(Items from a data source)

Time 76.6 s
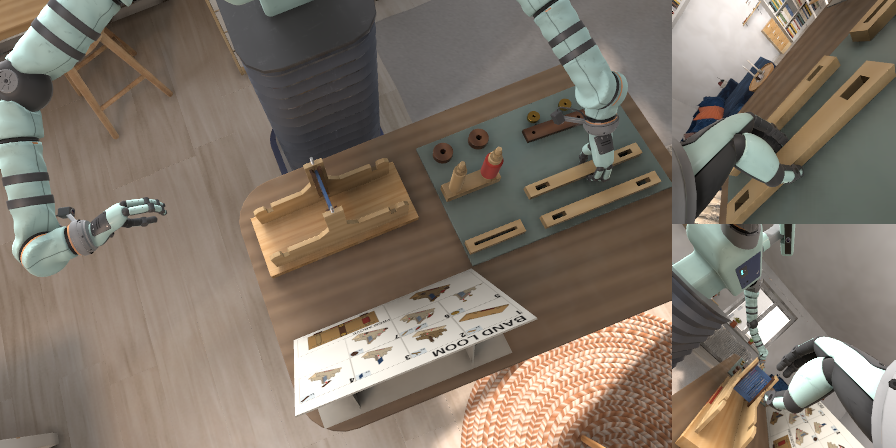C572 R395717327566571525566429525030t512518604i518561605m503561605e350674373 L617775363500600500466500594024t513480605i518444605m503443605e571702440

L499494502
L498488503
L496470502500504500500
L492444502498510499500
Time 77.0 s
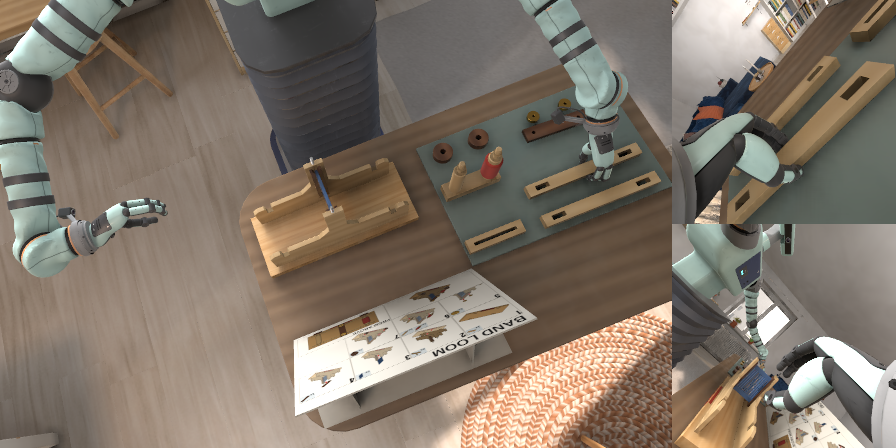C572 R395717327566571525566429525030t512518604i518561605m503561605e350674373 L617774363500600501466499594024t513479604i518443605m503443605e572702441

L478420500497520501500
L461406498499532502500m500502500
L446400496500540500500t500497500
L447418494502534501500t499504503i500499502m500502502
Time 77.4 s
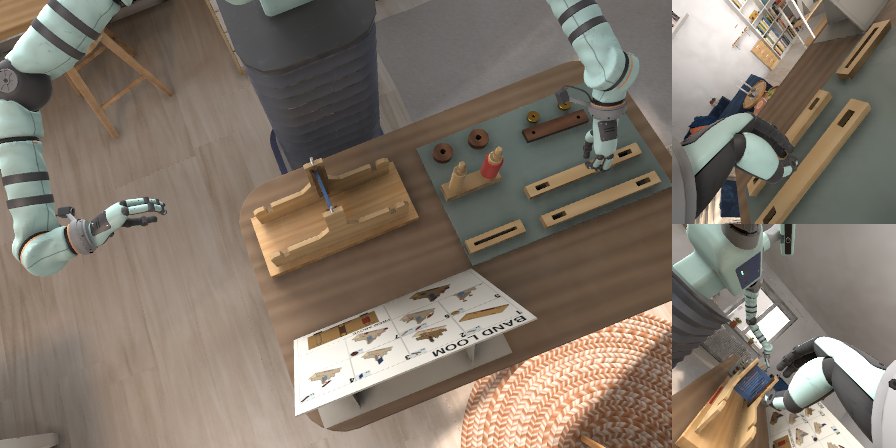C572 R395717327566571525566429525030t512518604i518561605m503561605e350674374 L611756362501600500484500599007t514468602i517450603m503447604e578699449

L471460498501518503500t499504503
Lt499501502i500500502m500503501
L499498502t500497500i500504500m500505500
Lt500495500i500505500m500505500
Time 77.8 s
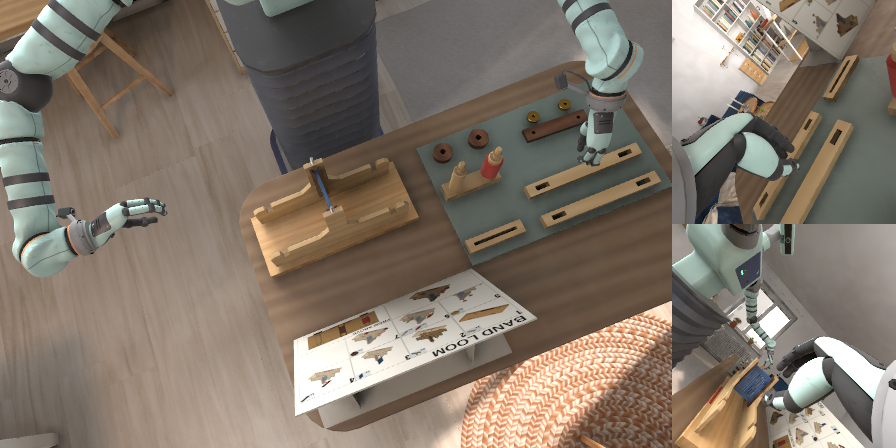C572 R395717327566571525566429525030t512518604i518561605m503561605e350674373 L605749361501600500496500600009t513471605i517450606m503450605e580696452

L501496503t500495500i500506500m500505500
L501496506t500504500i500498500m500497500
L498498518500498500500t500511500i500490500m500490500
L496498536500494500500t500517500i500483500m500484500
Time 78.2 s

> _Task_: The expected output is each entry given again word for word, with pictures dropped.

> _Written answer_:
Time 76.6 s
C572 R395717327566571525566429525030t512518604i518561605m503561605e350674373 L617775363500600500466500594024t513480605i518444605m503443605e571702440

L499494502
L498488503
L496470502500504500500
L492444502498510499500
Time 77.0 s
C572 R395717327566571525566429525030t512518604i518561605m503561605e350674373 L617774363500600501466499594024t513479604i518443605m503443605e572702441

L478420500497520501500
L461406498499532502500m500502500
L446400496500540500500t500497500
L447418494502534501500t499504503i500499502m500502502
Time 77.4 s
C572 R395717327566571525566429525030t512518604i518561605m503561605e350674374 L611756362501600500484500599007t514468602i517450603m503447604e578699449

L471460498501518503500t499504503
Lt499501502i500500502m500503501
L499498502t500497500i500504500m500505500
Lt500495500i500505500m500505500
Time 77.8 s
C572 R395717327566571525566429525030t512518604i518561605m503561605e350674373 L605749361501600500496500600009t513471605i517450606m503450605e580696452

L501496503t500495500i500506500m500505500
L501496506t500504500i500498500m500497500
L498498518500498500500t500511500i500490500m500490500
L496498536500494500500t500517500i500483500m500484500
Time 78.2 s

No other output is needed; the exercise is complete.